La Última
Tan bueno puede ser llegar como irse. Llegué a este espacio de 310 palabras hace 11 años. En estos 11 años me he esmerado por usar esas palabras para expresar más dudas que certezas. He tratado de dar mi opinión honradamente, aun presagiando en ocasiones que no sería bien recibida ni entre mis detractores ni entre mis amigos. He querido observar con respeto al adversario, aunque lo popular en nuestro país sea convertir al adversario en enemigo. He procurado no usar la columna como un púlpito, para eso ya están los gurús, los curas o los líderes, y yo no soy ninguna de esas tres cosas. He contenido mi ira, aunque sepa que la ira provoca más aplausos que la sensatez. He tratado de escribir en un tono de conversación, huyendo del griterío y de los puñetazos en la barra que tanto abundan. Eso sí, jamás he dejado de escribir lo que pensaba; habrá quien opine que he sido menos radical por aquello de no protestar por medio del insulto. Qué le voy a hacer. Todo esto no es algo que me haya propuesto: soy así, en esta columna y en la vida. Es posible que en ocasiones me pierda la buena educación, pero no puedo evitarla. Tampoco voy a pedir disculpas por ello.

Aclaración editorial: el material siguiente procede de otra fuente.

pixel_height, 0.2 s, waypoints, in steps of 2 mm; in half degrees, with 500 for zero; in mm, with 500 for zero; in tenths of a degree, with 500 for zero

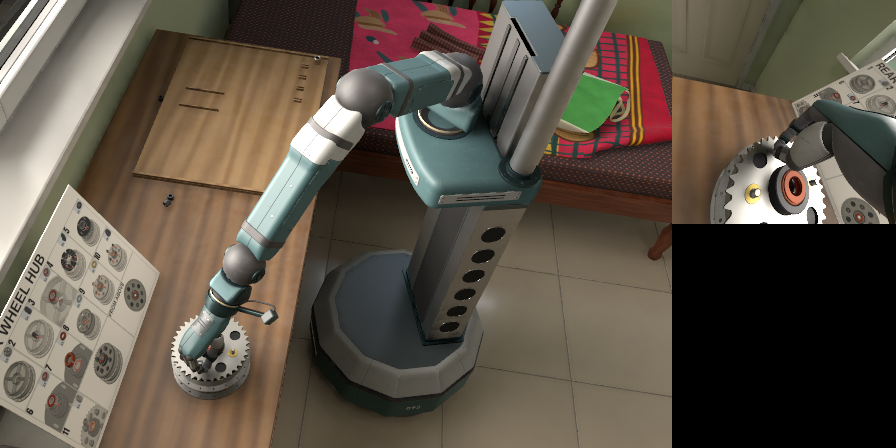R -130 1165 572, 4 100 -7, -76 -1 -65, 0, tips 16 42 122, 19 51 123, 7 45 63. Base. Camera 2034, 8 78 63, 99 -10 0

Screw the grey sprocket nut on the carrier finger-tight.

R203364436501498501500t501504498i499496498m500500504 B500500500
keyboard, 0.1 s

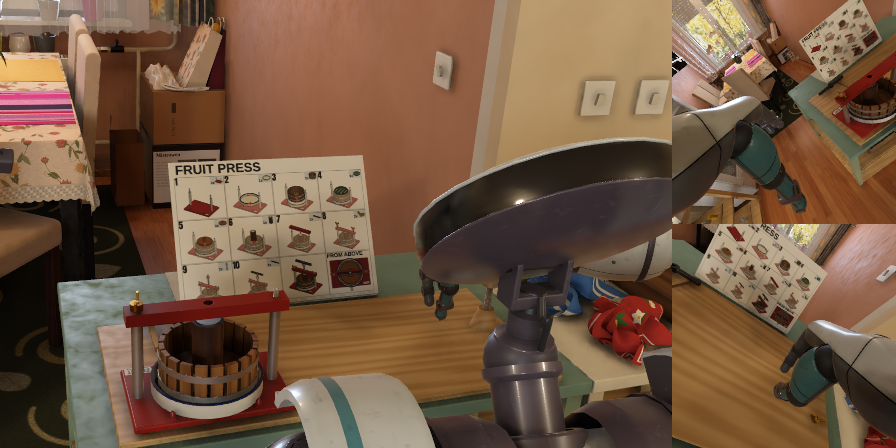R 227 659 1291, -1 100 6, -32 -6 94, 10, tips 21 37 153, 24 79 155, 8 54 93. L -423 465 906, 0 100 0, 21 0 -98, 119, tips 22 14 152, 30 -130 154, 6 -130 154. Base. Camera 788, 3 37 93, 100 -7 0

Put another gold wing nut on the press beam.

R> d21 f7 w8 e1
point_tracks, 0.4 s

He escrito sobre aquello que podía abarcar, jamás me he metido en asuntos que no controlara. Pero eso no me he librado de verme sacudida por unos cuantos líos, es algo inevitable: el que no se ve nunca en medio de una bronca es porque lo que escribe carece de importancia.
Me conformaría con pensar que gracias a alguna de estas columnas he provocado una conversación o he añadido un punto de vista algo original. Nada más que eso. Me voy de este rincón del periódico. Si viviera mi padre le tendría que explicar una y mil veces que no me han echado, que me marcho por voluntad propia. Él no lo hubiera entendido. Me habría dicho, ¿dejarlo, con la que está cayendo?